Exercise is safe during and after cancer treatment, and there are specific guidelines for cancer survivors who want to improve their quality of life. In general, walking, bicycling, dancing or any enjoyable activity that keeps the body moving and gets the heart rate up is good.

Because many people have never exercised or don’t enjoy it, the ACSM guidelines for cancer survivors focus on the least amount of movement necessary to see significant reductions in anxiety, depression and fatigue and improvements in physical functioning and quality of life. The guidelines are based on carefully conducted studies and in many ways resemble the recommendations for cancer prevention. They are as follows:

  1. Avoid inactivity. This is emphasized by both the ACSM and the American Cancer Society.
  2. Engage in aerobic exercise at least three days a week for a total of 90 minutes, with the goal of building up to 150 to 300 minutes. This can consist of walking, cycling, swimming, jogging, dancing or any enjoyable activity that increases the heart rate and causes faster breathing.
  3. Perform resistance exercises at least two days a week using body weight, resistance bands, dumbbells or fitness equipment, focusing on large muscle groups. Increase the resistance or weight slowly over time, and perform at least three exercises each for upper and lower body strength.

It’s important for survivors to know that exercise is the best way to treat cancer-related fatigue because as strength and fitness improve, it becomes easier to do activities that are meaningful and important. Exercise also improves sleep and bone health. Fortunately, those who have breast cancer-related lymphedema can do both aerobic and resistance exercise without making the condition worse.

Beginning an exercise program when you don’t feel well is difficult. The first hurdle is learning to pace yourself. Exercising beyond your ability (for too long a time period or at too high an intensity) makes movement unpleasant. When it comes to aerobic exercise, start slowly and gradually build up time and intensity. The same is true for strengthening exercises. Start with light weights and gradually increase the load. Pushing too hard and feeling sore and exhausted are the most common reasons people stop a new exercise program. Be kind to your body. With some time and effort, you will feel the difference as your fatigue improves and you get stronger.
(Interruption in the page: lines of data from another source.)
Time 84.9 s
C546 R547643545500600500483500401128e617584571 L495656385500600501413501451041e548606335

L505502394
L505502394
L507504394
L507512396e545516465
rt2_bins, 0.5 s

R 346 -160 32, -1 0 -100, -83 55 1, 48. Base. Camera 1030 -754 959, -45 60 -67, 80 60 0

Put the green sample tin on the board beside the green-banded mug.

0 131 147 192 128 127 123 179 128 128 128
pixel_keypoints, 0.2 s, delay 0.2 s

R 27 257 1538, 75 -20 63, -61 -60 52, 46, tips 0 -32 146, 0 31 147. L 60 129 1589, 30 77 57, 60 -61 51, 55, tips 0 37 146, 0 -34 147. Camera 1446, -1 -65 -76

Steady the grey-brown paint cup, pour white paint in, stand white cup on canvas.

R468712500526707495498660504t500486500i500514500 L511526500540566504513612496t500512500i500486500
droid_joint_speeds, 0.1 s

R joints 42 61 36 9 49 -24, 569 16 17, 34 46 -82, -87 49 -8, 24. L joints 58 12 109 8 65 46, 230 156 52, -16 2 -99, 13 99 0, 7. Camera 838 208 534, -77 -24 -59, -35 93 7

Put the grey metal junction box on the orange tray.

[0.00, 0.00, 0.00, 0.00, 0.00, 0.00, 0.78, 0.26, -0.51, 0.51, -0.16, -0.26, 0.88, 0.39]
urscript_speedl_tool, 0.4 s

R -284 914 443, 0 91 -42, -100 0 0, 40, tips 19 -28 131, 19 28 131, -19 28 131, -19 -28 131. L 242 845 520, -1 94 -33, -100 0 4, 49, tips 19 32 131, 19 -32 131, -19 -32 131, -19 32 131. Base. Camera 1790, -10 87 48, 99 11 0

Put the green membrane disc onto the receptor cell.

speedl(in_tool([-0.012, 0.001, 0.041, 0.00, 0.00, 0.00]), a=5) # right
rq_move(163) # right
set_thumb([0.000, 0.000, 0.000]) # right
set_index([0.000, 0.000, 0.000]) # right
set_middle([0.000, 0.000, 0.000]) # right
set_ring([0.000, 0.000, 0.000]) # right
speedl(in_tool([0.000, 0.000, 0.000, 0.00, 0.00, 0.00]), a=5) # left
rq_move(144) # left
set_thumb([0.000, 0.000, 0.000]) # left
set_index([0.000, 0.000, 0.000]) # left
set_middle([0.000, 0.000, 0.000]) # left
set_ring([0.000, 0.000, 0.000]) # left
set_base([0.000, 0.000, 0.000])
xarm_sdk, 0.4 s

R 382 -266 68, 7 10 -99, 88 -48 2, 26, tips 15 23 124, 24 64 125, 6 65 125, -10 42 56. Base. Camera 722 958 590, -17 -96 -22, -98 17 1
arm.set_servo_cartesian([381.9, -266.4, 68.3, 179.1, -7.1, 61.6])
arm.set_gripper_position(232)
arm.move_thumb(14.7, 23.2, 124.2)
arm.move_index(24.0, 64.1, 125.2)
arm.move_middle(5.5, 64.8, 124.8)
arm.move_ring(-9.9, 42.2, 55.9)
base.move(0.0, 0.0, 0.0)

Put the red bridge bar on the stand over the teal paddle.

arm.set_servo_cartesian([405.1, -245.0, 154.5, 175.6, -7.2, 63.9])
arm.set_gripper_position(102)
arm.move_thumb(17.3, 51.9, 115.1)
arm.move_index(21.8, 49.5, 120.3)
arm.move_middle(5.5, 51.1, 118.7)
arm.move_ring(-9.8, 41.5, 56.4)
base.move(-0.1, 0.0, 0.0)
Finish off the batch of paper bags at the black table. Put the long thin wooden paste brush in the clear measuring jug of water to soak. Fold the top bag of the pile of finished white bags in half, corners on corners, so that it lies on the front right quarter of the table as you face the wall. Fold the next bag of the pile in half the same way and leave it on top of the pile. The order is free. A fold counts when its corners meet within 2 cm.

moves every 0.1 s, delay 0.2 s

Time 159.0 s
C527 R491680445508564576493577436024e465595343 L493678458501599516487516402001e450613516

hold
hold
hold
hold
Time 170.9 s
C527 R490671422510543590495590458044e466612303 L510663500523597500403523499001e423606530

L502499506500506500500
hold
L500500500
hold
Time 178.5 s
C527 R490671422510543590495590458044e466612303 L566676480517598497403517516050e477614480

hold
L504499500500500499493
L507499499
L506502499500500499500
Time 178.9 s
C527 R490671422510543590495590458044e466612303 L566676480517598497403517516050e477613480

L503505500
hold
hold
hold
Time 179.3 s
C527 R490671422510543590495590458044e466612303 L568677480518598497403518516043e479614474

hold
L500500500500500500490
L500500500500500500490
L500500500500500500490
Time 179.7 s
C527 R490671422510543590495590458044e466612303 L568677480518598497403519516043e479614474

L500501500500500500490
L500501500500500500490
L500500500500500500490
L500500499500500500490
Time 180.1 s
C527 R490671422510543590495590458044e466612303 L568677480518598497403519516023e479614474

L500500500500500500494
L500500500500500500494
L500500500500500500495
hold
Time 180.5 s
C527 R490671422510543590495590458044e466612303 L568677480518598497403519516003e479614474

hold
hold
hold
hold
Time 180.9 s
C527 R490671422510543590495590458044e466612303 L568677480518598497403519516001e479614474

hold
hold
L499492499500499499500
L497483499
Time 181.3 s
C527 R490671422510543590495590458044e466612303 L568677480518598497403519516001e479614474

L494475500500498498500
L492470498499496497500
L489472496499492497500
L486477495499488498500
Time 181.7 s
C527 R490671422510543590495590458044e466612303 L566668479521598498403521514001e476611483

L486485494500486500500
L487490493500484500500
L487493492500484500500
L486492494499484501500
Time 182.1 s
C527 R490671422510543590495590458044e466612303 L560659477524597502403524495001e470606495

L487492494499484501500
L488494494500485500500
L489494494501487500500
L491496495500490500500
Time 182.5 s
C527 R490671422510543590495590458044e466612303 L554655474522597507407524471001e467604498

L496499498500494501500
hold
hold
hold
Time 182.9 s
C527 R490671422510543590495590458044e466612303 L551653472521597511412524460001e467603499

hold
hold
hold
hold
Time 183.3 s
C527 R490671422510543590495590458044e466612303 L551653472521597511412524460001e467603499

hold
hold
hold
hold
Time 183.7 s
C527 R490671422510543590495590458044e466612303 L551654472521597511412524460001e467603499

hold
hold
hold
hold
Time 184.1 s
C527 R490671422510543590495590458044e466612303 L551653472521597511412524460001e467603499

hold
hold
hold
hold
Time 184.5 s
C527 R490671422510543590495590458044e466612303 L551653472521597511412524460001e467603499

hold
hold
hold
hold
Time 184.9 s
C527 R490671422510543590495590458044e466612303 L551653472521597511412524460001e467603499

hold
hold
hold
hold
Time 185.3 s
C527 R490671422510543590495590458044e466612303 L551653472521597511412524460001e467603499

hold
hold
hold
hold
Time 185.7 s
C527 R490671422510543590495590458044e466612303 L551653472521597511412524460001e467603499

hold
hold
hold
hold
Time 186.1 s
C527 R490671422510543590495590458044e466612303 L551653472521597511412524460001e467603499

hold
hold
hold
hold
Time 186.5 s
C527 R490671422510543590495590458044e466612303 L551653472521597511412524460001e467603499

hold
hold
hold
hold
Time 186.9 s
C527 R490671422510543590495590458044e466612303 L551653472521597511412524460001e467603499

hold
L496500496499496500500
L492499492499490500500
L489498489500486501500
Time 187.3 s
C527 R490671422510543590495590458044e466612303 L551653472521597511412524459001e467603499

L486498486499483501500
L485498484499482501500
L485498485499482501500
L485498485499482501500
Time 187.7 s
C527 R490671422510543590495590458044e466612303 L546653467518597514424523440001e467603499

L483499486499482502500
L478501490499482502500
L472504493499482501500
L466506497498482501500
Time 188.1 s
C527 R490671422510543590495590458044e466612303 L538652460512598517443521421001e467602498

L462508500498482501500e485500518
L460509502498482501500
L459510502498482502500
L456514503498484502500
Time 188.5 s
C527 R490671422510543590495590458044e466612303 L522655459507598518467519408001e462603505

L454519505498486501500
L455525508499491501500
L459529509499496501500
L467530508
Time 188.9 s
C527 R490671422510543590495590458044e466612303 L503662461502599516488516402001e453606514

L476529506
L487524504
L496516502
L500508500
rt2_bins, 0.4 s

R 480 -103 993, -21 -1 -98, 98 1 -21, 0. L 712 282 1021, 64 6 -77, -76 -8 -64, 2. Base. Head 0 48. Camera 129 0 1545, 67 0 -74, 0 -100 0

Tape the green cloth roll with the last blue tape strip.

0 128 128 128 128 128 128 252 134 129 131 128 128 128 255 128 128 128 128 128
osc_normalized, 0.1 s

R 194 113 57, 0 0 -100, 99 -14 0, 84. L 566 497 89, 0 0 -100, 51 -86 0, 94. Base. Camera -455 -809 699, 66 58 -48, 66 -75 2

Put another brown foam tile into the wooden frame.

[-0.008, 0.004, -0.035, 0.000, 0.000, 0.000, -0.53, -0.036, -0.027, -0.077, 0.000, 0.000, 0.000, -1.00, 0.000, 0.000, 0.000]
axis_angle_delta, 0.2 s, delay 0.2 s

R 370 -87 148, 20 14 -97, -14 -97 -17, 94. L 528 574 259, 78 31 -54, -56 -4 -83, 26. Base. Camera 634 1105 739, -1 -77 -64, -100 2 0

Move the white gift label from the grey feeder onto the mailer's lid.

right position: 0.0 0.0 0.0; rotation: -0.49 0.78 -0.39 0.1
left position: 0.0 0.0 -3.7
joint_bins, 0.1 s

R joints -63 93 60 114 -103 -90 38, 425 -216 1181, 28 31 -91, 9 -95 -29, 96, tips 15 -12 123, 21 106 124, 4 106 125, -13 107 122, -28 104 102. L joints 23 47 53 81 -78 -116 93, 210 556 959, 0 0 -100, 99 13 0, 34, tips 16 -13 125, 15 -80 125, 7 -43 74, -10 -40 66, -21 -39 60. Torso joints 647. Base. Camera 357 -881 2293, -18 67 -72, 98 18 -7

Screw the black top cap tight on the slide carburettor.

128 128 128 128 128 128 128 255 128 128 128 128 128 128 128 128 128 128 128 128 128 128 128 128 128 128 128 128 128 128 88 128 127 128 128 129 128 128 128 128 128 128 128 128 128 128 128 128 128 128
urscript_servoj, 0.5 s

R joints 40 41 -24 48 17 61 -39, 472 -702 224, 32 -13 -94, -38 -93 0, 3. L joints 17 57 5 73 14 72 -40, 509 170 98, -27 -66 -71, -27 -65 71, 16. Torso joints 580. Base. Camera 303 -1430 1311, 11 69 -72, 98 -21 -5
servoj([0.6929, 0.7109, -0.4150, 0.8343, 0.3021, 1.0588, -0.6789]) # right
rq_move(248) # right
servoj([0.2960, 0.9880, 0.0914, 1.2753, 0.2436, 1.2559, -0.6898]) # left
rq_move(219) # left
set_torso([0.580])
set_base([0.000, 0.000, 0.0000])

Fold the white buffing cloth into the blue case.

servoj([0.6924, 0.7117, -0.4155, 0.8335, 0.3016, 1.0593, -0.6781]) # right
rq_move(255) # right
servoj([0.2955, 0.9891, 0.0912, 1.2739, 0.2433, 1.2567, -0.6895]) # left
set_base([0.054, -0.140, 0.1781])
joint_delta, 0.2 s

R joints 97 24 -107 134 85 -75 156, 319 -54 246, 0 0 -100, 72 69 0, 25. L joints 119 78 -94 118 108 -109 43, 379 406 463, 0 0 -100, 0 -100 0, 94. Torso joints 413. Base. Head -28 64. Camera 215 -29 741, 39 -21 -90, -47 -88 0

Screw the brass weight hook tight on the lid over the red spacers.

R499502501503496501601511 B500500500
Launched by ACSM, Moving Through Cancer (tinyurl.com/y3b9qrru) is an initiative with the goal
of educating health care professionals and ensuring that all cancer survivors are engaged in an appropriate exercise or rehabilitation program. This includes a registry of cancer exercise programs worldwide, including both live and web-based programs such as Livestrong at the YMCA, Macmillan Move More and phone apps such as Cancer Exercise (annaschwartzphd. com/cancer-exercise-app/).

Also consider including a family member in exercise activities. Research shows physical and emotional health benefits for both cancer survivors and their exercise partners.

The biggest takeaway — for all survivors and their families — is simply this: Move more and sit less.

Anna L. Schwartz, Ph.D., FNP-BC, FAAN, is a professor and associate director of research at Northern Arizona University School of Nursing and an oncology nurse practitioner. A pioneer in exercise oncology research, she was co-author of the American College of Sports Medicine cancer exercise guidelines and is a member of the organization’s Moving Through Cancer task force charged with implementing the exercise recommendations into clinical practice. She is also a member of CURE®’s advisory board.